Rather than a flat darkening, we’re introducing a wash based on the desktop colour. The dash thus adjusts to your preferred palette based on your wallpaper. The same principle will drive some of the login experience – choosing a user will shift the login screen towards that users wallpaper and palette.

We’ve also integrated the panel and the dash, so indicators are rendered in a more holographic fashion inside the dash. Together with efforts to mute the contrast of Launcher icons the result is a more striking dash altogether: content is presented more dramatically.

Since we have raw access to the GL pipeline, we’re taking advantage of that with some real-time blur effects to help the readability and presentation of overlay content in the Dash, too. Both Nux in the case of Unity-3D and Qt in the case of Unity-2D have rich GL capabilities, and we’d like to make the most of whatever graphics stack you have on your hardware, while still running smoothly on the low end.

Growing community and ecosystem

A project like this needs diverse perspectives, talents and interests to make it feel rounded and complete. While Canonical is carrying the core load, and we’re happy to do so in order to bring this level of quality to the Ubuntu desktop user experience, what makes me particularly optimistic is the energy of the contributors both to Unity directly and to the integration of many other components and applications with the platform.

On the contribution front, a key goal for the Unity community is to maintain velocity in contributor patch flows. You should expect a rapid review and, all being well, landing, for contributions to Unity that are in line with the design goals. In a few cases we’ve also accepted patches that make it possible to use Unity in ways that are different to the design goals, especially where the evidence doesn’t lean very heavily one way or the other. Such contributions add some complexity but also give us the opportunity to test alternatives in a very rich way; the winning alternative would certainly survive, the other might not.

Contrary to common prognostication, this community is shaping up to be happy and productive.
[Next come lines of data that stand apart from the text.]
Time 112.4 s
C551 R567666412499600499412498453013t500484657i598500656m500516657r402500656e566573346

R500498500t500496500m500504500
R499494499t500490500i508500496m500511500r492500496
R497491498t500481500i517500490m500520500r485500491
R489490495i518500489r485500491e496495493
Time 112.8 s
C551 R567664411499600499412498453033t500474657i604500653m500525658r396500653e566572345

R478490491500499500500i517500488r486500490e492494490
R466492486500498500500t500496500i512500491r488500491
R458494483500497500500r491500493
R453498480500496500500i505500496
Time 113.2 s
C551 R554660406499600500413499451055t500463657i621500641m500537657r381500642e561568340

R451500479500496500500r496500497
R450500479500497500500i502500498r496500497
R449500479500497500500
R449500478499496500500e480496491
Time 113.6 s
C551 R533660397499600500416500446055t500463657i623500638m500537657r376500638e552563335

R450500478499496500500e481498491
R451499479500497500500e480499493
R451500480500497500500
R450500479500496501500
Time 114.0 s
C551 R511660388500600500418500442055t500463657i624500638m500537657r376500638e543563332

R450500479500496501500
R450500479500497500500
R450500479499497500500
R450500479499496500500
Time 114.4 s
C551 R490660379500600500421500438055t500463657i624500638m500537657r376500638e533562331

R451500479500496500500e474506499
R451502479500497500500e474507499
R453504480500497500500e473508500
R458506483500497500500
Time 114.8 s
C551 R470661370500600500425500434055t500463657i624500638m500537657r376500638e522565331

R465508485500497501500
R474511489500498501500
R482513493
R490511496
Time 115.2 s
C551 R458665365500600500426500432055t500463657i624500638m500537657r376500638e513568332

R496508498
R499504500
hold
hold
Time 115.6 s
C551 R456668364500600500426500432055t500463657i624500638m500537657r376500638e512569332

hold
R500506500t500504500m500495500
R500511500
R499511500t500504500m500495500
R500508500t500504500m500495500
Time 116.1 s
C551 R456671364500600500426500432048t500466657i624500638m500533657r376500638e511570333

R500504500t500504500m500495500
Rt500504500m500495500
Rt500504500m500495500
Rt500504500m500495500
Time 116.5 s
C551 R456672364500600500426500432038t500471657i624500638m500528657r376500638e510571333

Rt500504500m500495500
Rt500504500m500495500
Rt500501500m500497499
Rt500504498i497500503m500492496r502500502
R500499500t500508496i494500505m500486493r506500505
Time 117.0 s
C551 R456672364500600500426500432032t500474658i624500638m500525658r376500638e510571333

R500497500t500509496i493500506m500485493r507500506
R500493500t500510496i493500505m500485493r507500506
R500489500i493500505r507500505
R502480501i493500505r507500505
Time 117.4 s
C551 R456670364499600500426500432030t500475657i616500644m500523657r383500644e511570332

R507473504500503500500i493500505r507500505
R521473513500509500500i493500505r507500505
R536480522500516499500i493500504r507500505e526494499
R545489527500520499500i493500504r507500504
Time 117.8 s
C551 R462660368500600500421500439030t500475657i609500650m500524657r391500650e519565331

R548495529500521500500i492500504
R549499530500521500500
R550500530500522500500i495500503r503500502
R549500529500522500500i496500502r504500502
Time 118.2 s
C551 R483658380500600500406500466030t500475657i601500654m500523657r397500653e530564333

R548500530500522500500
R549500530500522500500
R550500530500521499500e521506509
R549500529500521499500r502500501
For those who do so for love and personal interest, participating in such a community should be fun and stimulating, an opportunity to exercise skills or pursue interests, give something back that will be appreciated and enjoyed by many, and help raise the bar for Linux experiences. I’d credit Jorge and others for their stewardship of this so far, and my heartfelt thanks to all of those who have helped make Unity better just for the fun of it.

Outside of the core, the growing number of apps that integrate sweetly with the launcher (quicklists), dash (scopes), indicators (both app-specific and category indicators) is helping to ensure that API’s are useful, refined and well implemented, as well as improving the experience of Ubuntu users everywhere. Now that we’re moving to Unity by default for both 2D and 3D, that’s even more valuable.

Under the hood

In this round, Unity-3D and Unity-2D have grown together and become twin faces on the same underlying model. They now share a good deal of common code and common services and – sigh – common bugs :-). But we’re now at the point where we can be confident that the Unity experience is available on the full range of hardware, from lightweight thin client systems made of ARM or Atom CPU’s to CADstations with oodles of GPU horsepower.

There’s something of a competition under way between proponents of the QML based Unity-2D, who believe that the GL support here is good enough to compete both at the high end and on the low end, and the GL-heads in Unity-3D, who think that the enhanced experiences possible with raw GL access justify the additional complexity of working in C++ and GL on the metal. Time will tell! Since a lot of the design inspiration for Unity came from game interfaces, I lean to the “let’s harness all the GL we can for the full 3D experience” side of the spectrum, but I’m intrigued with what the QML team are doing.